Wednesday, February 8, 2012

White-bellied Green Pigeon - Looking for love in all the wrong places

female White-bellied Green Pigeon Treron sieboldii (Jeju Island, March 20, 2010)
female White-bellied Green Pigeon Treron sieboldii (Jeju Island, March 20, 2010)
female White-bellied Green Pigeon Treron sieboldii (Jeju Island, March 20, 2010)
  I count myself lucky for having seen this bird for several reasons. Firstly - look at it, it's a spectacular bird! This is the female, the male is similar, with chestnut/maroon scapulars. The second reason is that it wasn't really supposed to be there. Depending on who you ask, the species is either accidental, or a scarce migrant to South Korea, with less than 10 records a year here. Less than five is probably more accurate. 
  The story of this particular bird is a fairly romantic one, or at least it is when I tell it (hopefully I've got my facts straight). This female was thought to have been blown onto Jeju Island by a weather system a few years back, and ended up in the Halla Arboretum on the island's northern side. Scattered throughout the arboretum are trees with hard green berries that are favoured by the White-bellied Green Pigeon, but are by no means common in Korea. The female stayed in the arboretum all summer, and presumably returned to southern China in the fall. The next spring, local birders were surprised and pleased to find that the same bird had returned to the arboretum again, perhaps confused by the presence of its favourite tree. Sadly, it was waiting for a mate that would never arrive, as a male has never been seen in the arboretum.
  Hearing of this tragic unrequited love story in 2009, I spent more days than I'd like to admit stumbling through the arboretum, neck craned upwards, looking for a relatively immobile green bird in an ocean of green trees. Another reason I'm lucky to have finally seen it, I suppose. That year I didn't see the White-bellied Green Pigeon, but I must have hallucinated it a few dozen times in the course of my fruitless wanderings.
  In the spring of 2010, I went back on Green Pigeon patrol, and spent a few more days moping listlessly through the arboretum, my birding spirits waning dramatically. Then, one fine Saturday, I woke up knowing I would see the vaunted bird. I again took the long and winding hour-long bus ride over the mountain from south to north, and headed to the arboretum. Within five minutes, I was standing directly under a pigeon in a tree. 'Oh great, another Oriental Turtle Dove playing cruel games with me,' I thought.

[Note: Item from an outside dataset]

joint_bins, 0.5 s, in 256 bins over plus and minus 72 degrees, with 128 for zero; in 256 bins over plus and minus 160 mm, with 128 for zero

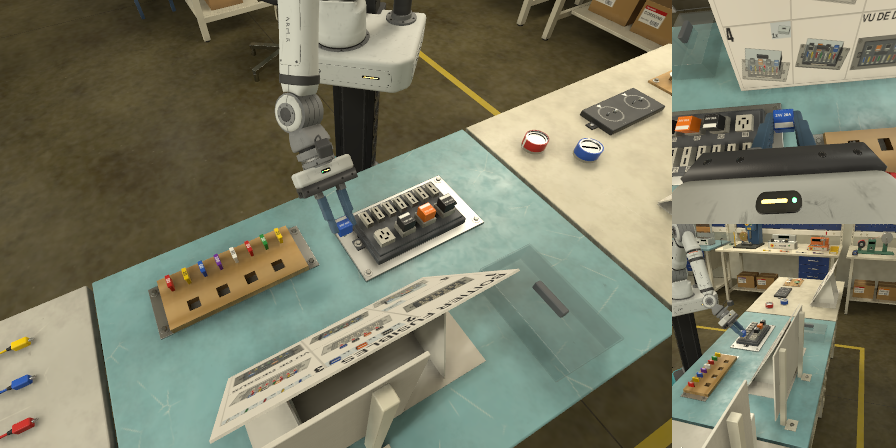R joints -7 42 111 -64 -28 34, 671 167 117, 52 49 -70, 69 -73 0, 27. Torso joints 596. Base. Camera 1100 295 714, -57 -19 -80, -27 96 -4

I looked closer. It was green. I believe my hands started shaking (twitching, actually), and my brain shut down. I stared at it blankly for about a minute with a simple grin on my face before I remembered the binoculars and camera that hung around my neck. Definitely one of my top five birding moments!
  This female didn't return to the arboretum in 2011, and I'd like to think it's because it ran into a handsome male Green Pigeon somewhere, and not a handsome Peregrine...

1 comment:

  1. Hello, Matt teacher. I'm Logan. I saw your pictures. It was wonderful.